Data and Composability #

What does it mean to own data? It means:

You have a full copy of it
It lasts until you decide to delete it
You can do whatever you want with it, including opening it with other apps

Data ownership vs. free software #

“Free software” is an older concept of digital freedom, which describes the right to run programs and modify them as you see fit. The Free Software Foundation (FSF) has a whole page explaining the definition of “Free Software”. The word “data” does not appear in it a single time.

This is a problem, because modern software is often simple and straightforward, and only becomes interesting because of the large, rich data set that it acts on. Consider, for example, social network software like Twitter: the programs underlying it is pretty simple, and there are endless Free Open-Source (FOS) copies of it, but the copies are unappealing because the value of the app is its data, not the actual program.

Composability #

Composability is when multiple different programs work together and share the same data.

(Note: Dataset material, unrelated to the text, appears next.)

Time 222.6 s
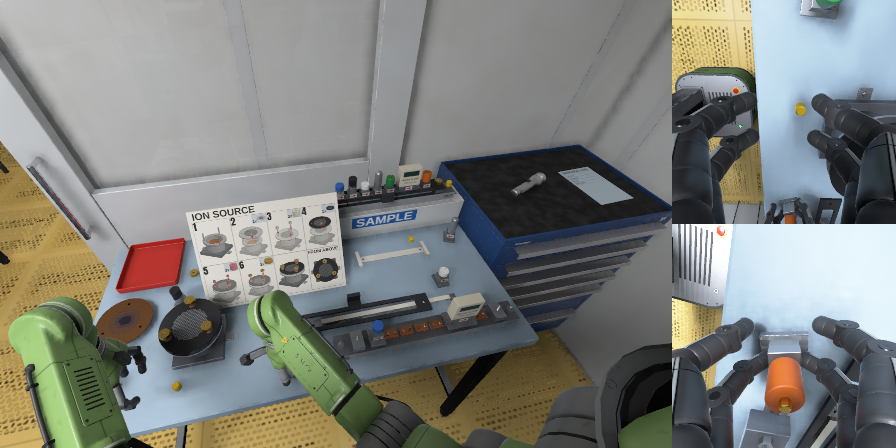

Your computer does composability great. Consider the following story:

On a walk with your friend, he uses a camera app to take a picture of some mountains, then sends it to you on Telegram. When you get home, you download it and look at it in your image viewer. You think it’s a great picture, but there’s someone walking their dog in the corner, so you open it in Photoshop and remove them from the picture. Then you email it to your grandma to show her the walk you went on.

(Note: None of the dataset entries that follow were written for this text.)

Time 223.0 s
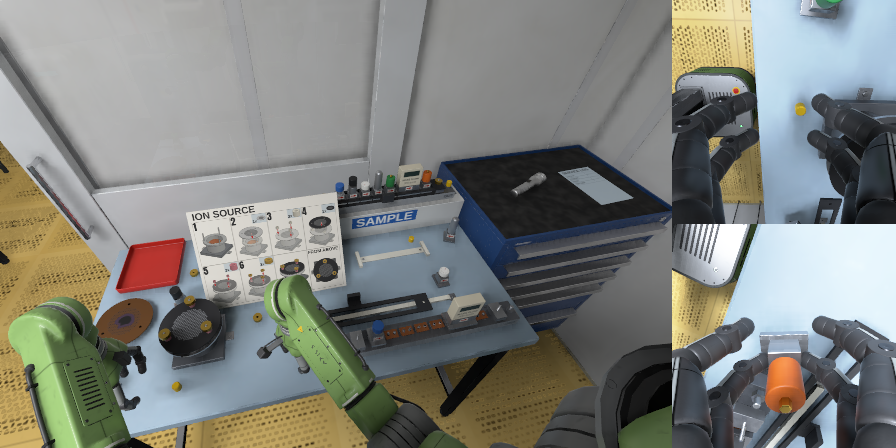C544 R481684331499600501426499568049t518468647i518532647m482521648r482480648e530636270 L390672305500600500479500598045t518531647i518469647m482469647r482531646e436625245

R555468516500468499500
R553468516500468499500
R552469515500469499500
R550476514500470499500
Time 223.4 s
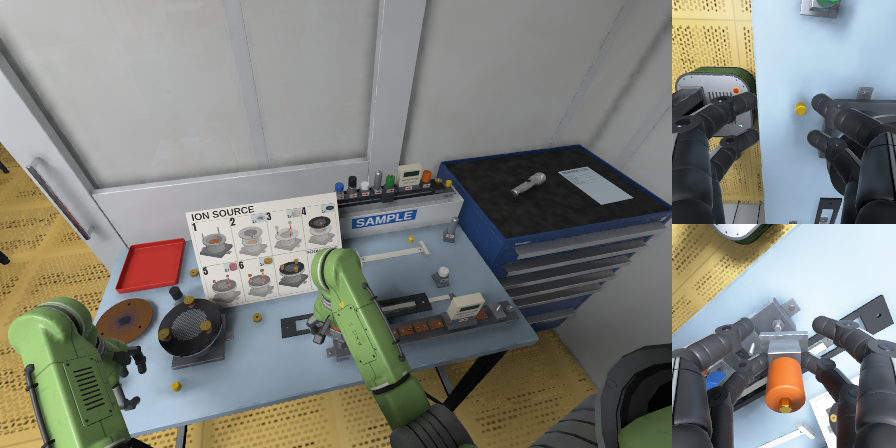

You just used 5 different apps: Camera, Telegram, Image Viewer, Photoshop, and Email. They all shared access to one picture.

Centralized services #

When you post a tweet on Twitter, you’re counting on them to keep it for you. You’re also counting on them to let you look at other people’s tweets. If they decide not to anymore, you have no recourse. If their servers crash, you also have no recourse.

Even if the Twitter app was free-and-open-source, it would be worthless, because the data would be gone.

In the world of centralized services, achieving data composability is hard. It’s usually not hard for technical reasons, but for business reasons: hosted software companies make money by renting out access to their data. If they gave it away for free, they wouldn’t make any money. Once again, the app is not worth much.

To illustrate that this is not a technical problem, consider that most such services have an “API” which doesn’t do anything except produce the data. But they want you to pay for it, and won’t let you use it otherwise.

Filling the gap #

This leaves us in an odd spot, where the software is free but the data is not, and the software is no good without the data. If we could get the data out of the centralized services, we could have lots of fun.

Here’s the interesting part: most apps have adopted a “client side rendering” approach, where the app and the data are treated as separate resources (i.e., loaded separately). This means that data is transmitted as JSON from the server to the app. Every time you open Twitter, all the tweets you see are loaded as JSON data, which is then processed by front-end to render the tweets.

This happens on every page you load; all the data has to be loaded in somehow! If you open the browser console “Network” tab, you can find it right there. The browser doesn’t do anything magical; if you sent this stream of bytes to the server from another application, you’d get the same stream of bytes back. (There are some asterisks to this, but they’re all manageable.)

Normally this data is lost when you leave the page. But suppose instead that you intercepted it and saved it in a database. You now have a way to recover your data from the centralized services.